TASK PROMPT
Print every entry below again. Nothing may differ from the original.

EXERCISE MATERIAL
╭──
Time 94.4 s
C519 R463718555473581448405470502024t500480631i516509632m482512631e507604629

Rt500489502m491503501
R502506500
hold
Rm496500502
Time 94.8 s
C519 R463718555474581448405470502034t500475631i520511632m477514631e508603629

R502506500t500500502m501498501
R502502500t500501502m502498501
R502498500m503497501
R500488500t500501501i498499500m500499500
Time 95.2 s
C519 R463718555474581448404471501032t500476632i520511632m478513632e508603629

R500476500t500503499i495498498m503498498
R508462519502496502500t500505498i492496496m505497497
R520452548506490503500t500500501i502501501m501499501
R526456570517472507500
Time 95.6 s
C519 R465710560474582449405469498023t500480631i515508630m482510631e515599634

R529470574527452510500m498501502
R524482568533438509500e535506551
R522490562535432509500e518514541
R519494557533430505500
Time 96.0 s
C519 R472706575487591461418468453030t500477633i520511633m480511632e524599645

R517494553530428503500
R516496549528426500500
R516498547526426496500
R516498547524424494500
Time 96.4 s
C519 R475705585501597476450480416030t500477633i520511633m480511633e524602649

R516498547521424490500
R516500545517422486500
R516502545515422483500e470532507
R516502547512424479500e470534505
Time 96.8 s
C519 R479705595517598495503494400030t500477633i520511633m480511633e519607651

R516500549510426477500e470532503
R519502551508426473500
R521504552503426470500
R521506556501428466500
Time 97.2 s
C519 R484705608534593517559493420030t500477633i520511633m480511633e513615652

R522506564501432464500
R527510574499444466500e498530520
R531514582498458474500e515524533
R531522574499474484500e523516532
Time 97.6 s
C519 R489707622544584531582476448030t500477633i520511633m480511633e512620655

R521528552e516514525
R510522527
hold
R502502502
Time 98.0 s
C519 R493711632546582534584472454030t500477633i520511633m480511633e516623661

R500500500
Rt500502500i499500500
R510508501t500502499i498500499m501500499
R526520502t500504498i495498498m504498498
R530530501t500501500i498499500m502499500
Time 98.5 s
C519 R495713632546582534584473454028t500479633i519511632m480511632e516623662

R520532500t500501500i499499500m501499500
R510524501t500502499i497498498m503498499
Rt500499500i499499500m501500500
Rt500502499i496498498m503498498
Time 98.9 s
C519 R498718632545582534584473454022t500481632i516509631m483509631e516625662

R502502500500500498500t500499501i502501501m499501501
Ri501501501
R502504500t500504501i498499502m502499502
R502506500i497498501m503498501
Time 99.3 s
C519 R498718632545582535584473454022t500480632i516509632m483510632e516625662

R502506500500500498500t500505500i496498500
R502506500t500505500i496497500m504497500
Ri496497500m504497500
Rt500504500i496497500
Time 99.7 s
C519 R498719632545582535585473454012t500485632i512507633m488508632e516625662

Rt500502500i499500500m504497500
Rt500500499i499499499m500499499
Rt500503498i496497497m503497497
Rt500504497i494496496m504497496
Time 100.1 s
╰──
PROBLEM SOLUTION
Time 94.4 s
C519 R463718555473581448405470502024t500480631i516509632m482512631e507604629

Rt500489502m491503501
R502506500
hold
Rm496500502
Time 94.8 s
C519 R463718555474581448405470502034t500475631i520511632m477514631e508603629

R502506500t500500502m501498501
R502502500t500501502m502498501
R502498500m503497501
R500488500t500501501i498499500m500499500
Time 95.2 s
C519 R463718555474581448404471501032t500476632i520511632m478513632e508603629

R500476500t500503499i495498498m503498498
R508462519502496502500t500505498i492496496m505497497
R520452548506490503500t500500501i502501501m501499501
R526456570517472507500
Time 95.6 s
C519 R465710560474582449405469498023t500480631i515508630m482510631e515599634

R529470574527452510500m498501502
R524482568533438509500e535506551
R522490562535432509500e518514541
R519494557533430505500
Time 96.0 s
C519 R472706575487591461418468453030t500477633i520511633m480511632e524599645

R517494553530428503500
R516496549528426500500
R516498547526426496500
R516498547524424494500
Time 96.4 s
C519 R475705585501597476450480416030t500477633i520511633m480511633e524602649

R516498547521424490500
R516500545517422486500
R516502545515422483500e470532507
R516502547512424479500e470534505
Time 96.8 s
C519 R479705595517598495503494400030t500477633i520511633m480511633e519607651

R516500549510426477500e470532503
R519502551508426473500
R521504552503426470500
R521506556501428466500
Time 97.2 s
C519 R484705608534593517559493420030t500477633i520511633m480511633e513615652

R522506564501432464500
R527510574499444466500e498530520
R531514582498458474500e515524533
R531522574499474484500e523516532
Time 97.6 s
C519 R489707622544584531582476448030t500477633i520511633m480511633e512620655

R521528552e516514525
R510522527
hold
R502502502
Time 98.0 s
C519 R493711632546582534584472454030t500477633i520511633m480511633e516623661

R500500500
Rt500502500i499500500
R510508501t500502499i498500499m501500499
R526520502t500504498i495498498m504498498
R530530501t500501500i498499500m502499500
Time 98.5 s
C519 R495713632546582534584473454028t500479633i519511632m480511632e516623662

R520532500t500501500i499499500m501499500
R510524501t500502499i497498498m503498499
Rt500499500i499499500m501500500
Rt500502499i496498498m503498498
Time 98.9 s
C519 R498718632545582534584473454022t500481632i516509631m483509631e516625662

R502502500500500498500t500499501i502501501m499501501
Ri501501501
R502504500t500504501i498499502m502499502
R502506500i497498501m503498501
Time 99.3 s
C519 R498718632545582535584473454022t500480632i516509632m483510632e516625662

R502506500500500498500t500505500i496498500
R502506500t500505500i496497500m504497500
Ri496497500m504497500
Rt500504500i496497500
Time 99.7 s
C519 R498719632545582535585473454012t500485632i512507633m488508632e516625662

Rt500502500i499500500m504497500
Rt500500499i499499499m500499499
Rt500503498i496497497m503497497
Rt500504497i494496496m504497496
Time 100.1 s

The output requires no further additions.